—No debes hacerlo —dije—. Espera y te traeré el vaso. —Pasé al otro lado de Danielle, que estaba echada en una tumbona, y le acerqué su whisky.
—Haces otra vez lo mismo que cuando yo estaba impedida —dijo, sonriente, mientras lo cogía en su mano—. Y ahora ya no lo estoy.
—Claro que no, gracias al cielo. —Me incliné hacia ella y la besé.
—¿Qué significa eso? —Hizo un guiño con los ojos.
—Lo sabes muy bien —contesté—. Me siento satisfecha de que puedas andar de nuevo, de que te recuperes tan bien.
—¡Ah, ya…! —exclamó y tomó un trago de whisky, mientras me lanzaba una extraña mirada con el rabillo del ojo.
—Danielle, eres imposible —afirmé—. Siempre piensas en lo mismo en lugar de darte por satisfecha de haber salido tan bien parada de todo esto…

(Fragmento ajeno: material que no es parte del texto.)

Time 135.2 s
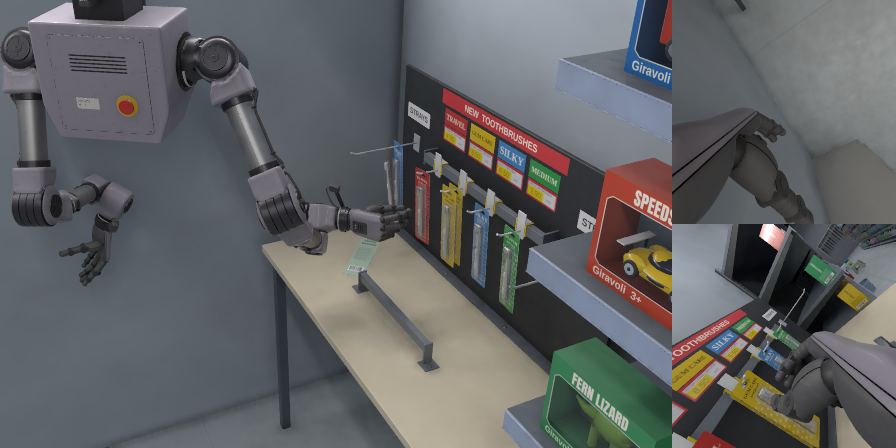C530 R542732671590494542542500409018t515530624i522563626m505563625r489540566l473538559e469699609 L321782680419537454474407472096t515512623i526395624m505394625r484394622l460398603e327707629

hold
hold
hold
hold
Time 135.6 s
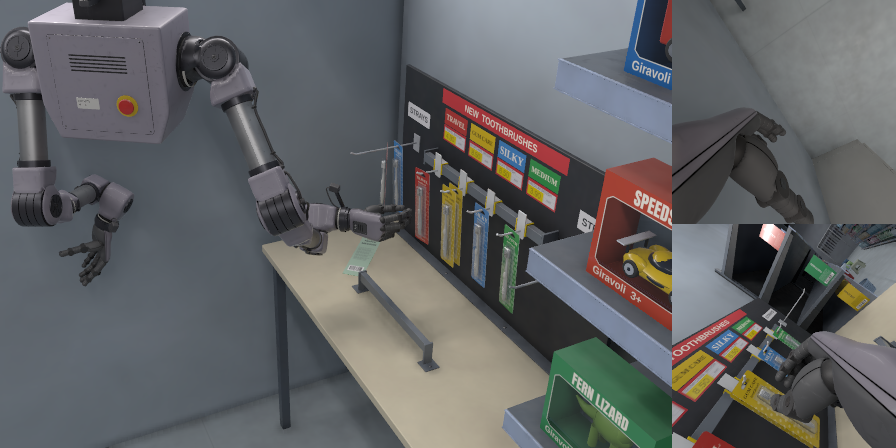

—Estos dos últimos años no han sido nada agradables para mí. —De repente se puso seria.
—Sí, perdona. Lo había olvidado de nuevo. Para mí el tiempo ha sido mucho más corto que para ti. —Fruncí el entrecejo, sintiéndome consciente de mi culpabilidad.
—Y era yo la que iba a morir, no tú —dijo Danielle—. Con todo el dinero que hubieras heredado de mí, enseguida habrías encontrado una nueva amiguita…
—¡Danielle! —Me dejé caer sobre ella y la tumbona se hizo añicos.
—Te estás cargando el mobiliario —dijo en un tono seco—. Y aquí resulta bastante difícil de reponer.
Miré hacia la casa. Todavía no parecía muy acogedora a primera vista, pero yo sabía que llegaría a serlo. De momento vivíamos en el yate, que tampoco era nada que se pudiera despreciar, pero Danielle ya se había ocupado de que nos enviaran por barco algunos muebles para que nos pudiéramos sentar, por lo menos en la arena y el jardín. Por el momento tampoco necesitábamos mucho más. El tiempo era cálido, el sol nos sonreía todos los días, el mar susurraba… Suspiré.
—¿En qué piensas? —preguntó Danielle, que todavía estaba debajo de mí.
—En la casa —respondí—. Seguro que va a quedar magnífica cuando esté renovada y acondicionada.
Ella intentó volver la cabeza, pero no lo consiguió, porque se lo impedía mi cara.
—Espero —dijo—. Es lo que siempre he deseado. —Su voz era todo un susurro.
—Yo puedo hacer que se cumplan todos tus deseos —le dije al oído. Busqué sus labios y los besé con ternura.
—Uno de esos deseos se acaba de cumplir —replicó con dulzura. Me cogió entre sus brazos y me besó a su vez—. Estás conmigo y eso es algo que nunca me hubiera atrevido a soñar. Siempre he evitado pensarlo.
—Lo sé —dije—. Ha sido duro. —La miré—. Me siento muy satisfecha de que ahora ya no vaya a ser así nunca más.
—Y a mí me sabe mal que hayas tenido que aguantar todo lo que has aguantado —dijo Danielle.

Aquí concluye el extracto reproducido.